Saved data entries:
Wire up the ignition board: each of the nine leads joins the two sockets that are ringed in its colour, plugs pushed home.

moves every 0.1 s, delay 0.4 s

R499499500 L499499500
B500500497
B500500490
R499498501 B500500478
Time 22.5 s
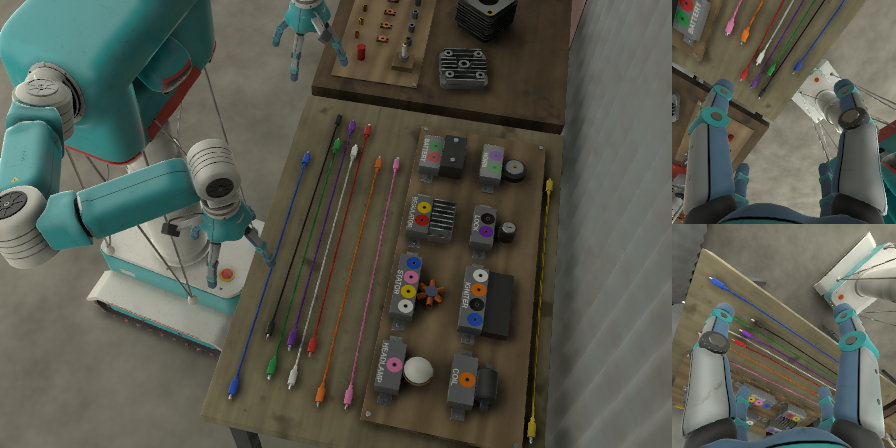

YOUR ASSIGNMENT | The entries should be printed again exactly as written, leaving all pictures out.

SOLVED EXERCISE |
Wire up the ignition board: each of the nine leads joins the two sockets that are ringed in its colour, plugs pushed home.

moves every 0.1 s, delay 0.4 s

R499499500 L499499500
B500500497
B500500490
R499498501 B500500478
Time 22.5 s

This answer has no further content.